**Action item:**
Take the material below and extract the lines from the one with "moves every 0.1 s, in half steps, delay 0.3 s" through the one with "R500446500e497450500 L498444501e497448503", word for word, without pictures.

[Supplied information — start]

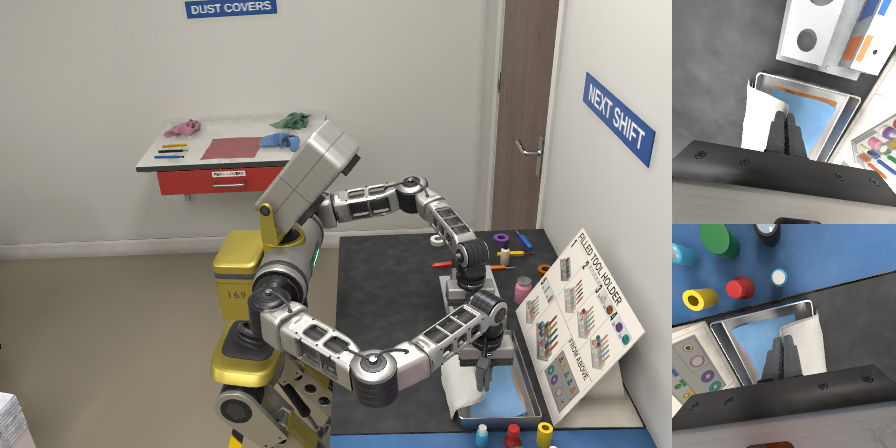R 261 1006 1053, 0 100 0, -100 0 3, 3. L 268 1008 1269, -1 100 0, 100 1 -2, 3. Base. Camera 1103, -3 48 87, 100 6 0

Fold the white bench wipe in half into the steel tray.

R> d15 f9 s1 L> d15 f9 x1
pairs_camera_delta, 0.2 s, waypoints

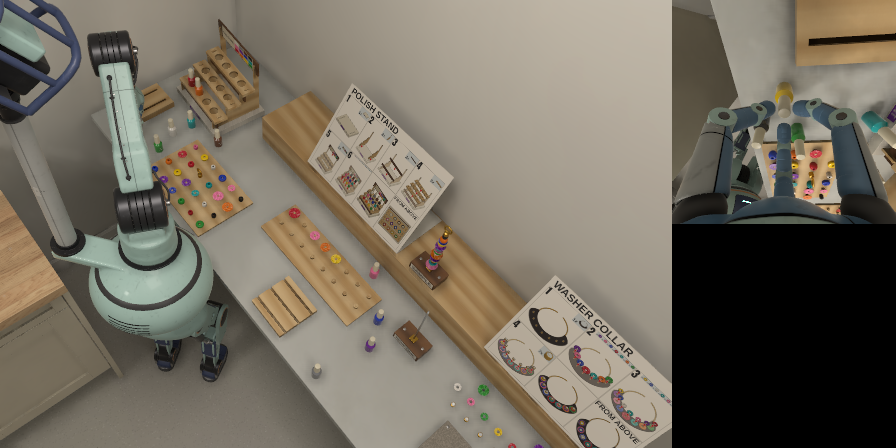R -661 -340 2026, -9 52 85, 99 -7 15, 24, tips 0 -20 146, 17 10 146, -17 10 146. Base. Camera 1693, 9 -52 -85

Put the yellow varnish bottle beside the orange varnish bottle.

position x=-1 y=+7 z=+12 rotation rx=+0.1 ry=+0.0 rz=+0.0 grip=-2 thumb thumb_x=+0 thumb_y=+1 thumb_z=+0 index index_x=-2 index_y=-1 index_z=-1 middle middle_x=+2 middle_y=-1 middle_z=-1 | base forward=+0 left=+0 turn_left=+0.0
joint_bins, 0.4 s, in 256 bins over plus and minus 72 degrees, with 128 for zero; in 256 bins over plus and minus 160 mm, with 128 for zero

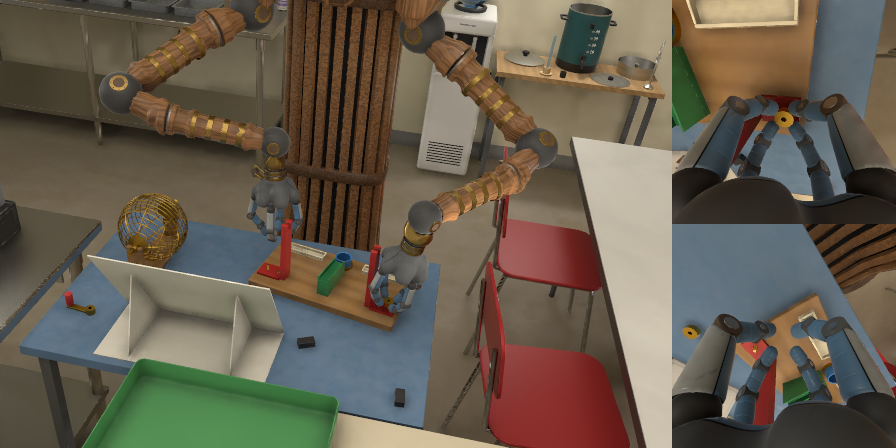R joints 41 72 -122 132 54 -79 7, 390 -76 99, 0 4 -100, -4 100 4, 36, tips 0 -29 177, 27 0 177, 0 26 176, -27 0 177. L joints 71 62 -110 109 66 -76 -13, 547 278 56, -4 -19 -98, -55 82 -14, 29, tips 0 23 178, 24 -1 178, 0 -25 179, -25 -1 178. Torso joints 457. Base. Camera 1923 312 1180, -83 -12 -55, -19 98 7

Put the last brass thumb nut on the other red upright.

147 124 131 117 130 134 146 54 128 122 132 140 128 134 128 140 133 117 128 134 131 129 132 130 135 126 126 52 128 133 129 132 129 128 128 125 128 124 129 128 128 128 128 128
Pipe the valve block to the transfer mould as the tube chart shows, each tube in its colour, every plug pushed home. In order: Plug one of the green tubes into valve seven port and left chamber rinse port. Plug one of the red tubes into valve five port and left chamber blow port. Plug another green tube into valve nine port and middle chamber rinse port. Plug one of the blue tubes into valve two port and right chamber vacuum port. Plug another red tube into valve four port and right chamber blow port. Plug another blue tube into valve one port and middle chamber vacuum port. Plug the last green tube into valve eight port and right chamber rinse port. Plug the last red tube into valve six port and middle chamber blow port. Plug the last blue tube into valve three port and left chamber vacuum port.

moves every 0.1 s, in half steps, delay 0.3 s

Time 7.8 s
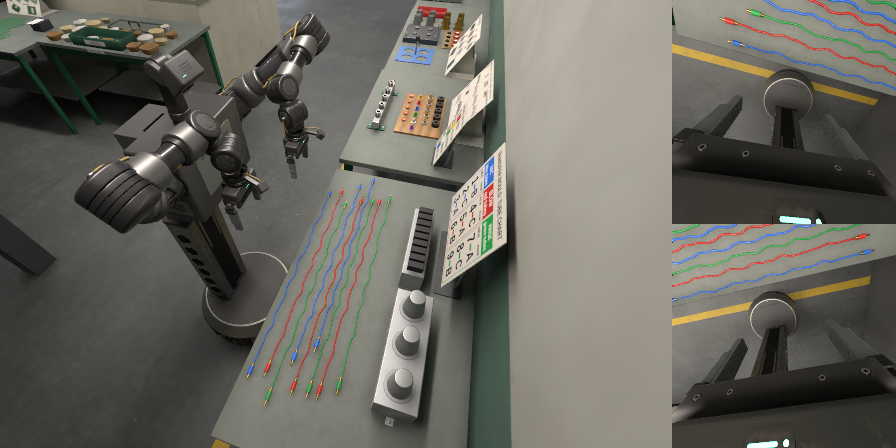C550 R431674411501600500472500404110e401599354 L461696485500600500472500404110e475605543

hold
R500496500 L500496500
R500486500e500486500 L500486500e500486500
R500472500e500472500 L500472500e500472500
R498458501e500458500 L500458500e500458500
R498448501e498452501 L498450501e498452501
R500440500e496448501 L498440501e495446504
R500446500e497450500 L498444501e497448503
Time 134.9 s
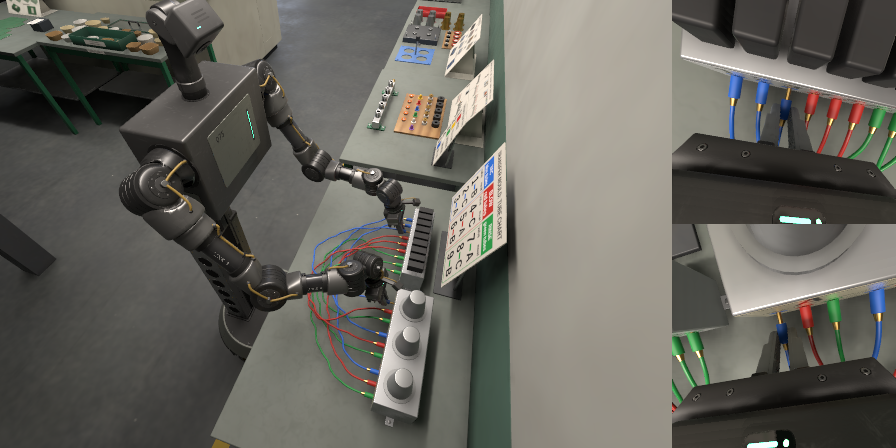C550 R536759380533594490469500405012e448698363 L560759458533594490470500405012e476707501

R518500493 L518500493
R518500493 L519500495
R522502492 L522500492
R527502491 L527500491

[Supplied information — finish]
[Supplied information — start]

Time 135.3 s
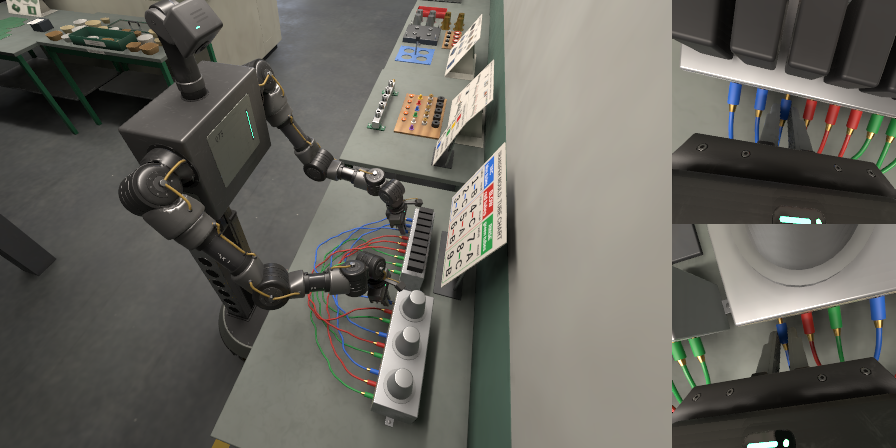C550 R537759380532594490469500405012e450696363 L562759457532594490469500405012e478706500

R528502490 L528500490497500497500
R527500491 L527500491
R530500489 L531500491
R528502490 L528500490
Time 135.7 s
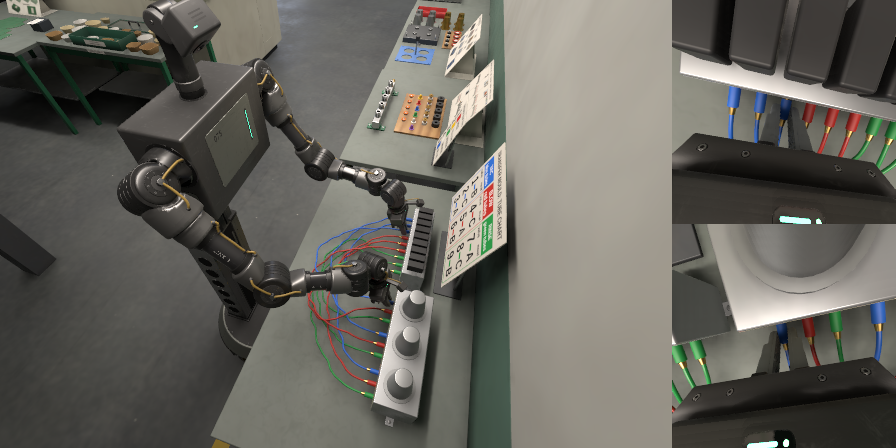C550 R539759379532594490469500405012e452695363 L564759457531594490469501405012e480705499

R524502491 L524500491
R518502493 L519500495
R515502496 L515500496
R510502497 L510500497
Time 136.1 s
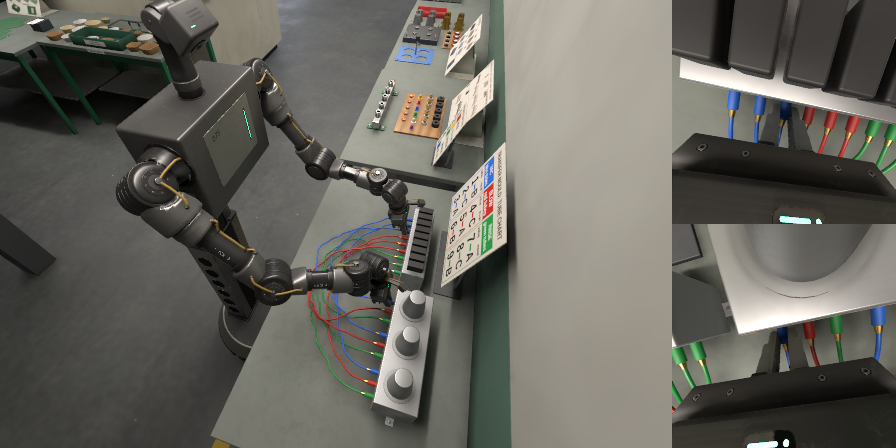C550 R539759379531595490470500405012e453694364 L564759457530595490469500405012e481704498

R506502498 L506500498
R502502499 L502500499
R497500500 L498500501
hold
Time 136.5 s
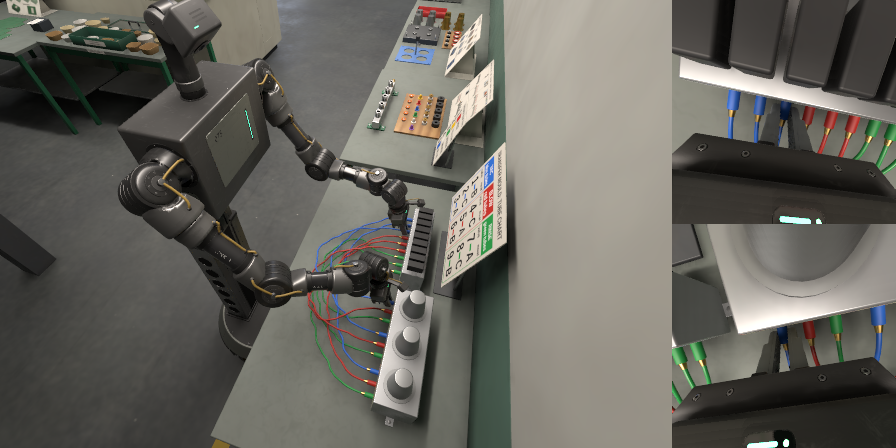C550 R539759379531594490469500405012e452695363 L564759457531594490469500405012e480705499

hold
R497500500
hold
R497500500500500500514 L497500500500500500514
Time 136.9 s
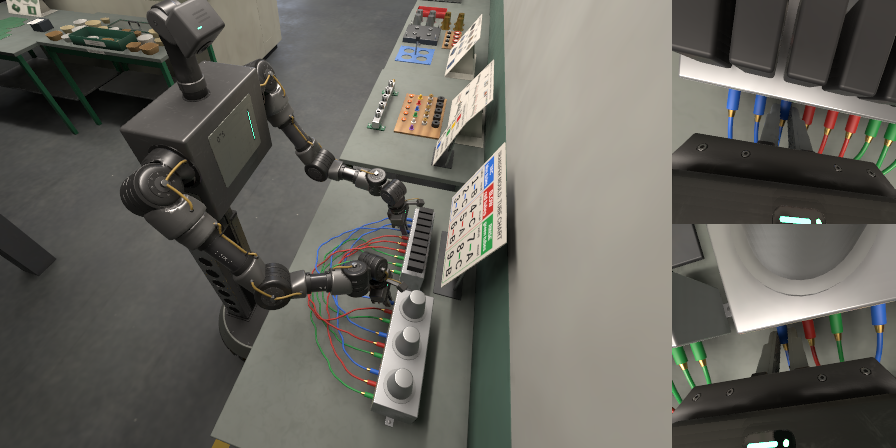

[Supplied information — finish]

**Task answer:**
moves every 0.1 s, in half steps, delay 0.3 s

Time 7.8 s
C550 R431674411501600500472500404110e401599354 L461696485500600500472500404110e475605543

hold
R500496500 L500496500
R500486500e500486500 L500486500e500486500
R500472500e500472500 L500472500e500472500
R498458501e500458500 L500458500e500458500
R498448501e498452501 L498450501e498452501
R500440500e496448501 L498440501e495446504
R500446500e497450500 L498444501e497448503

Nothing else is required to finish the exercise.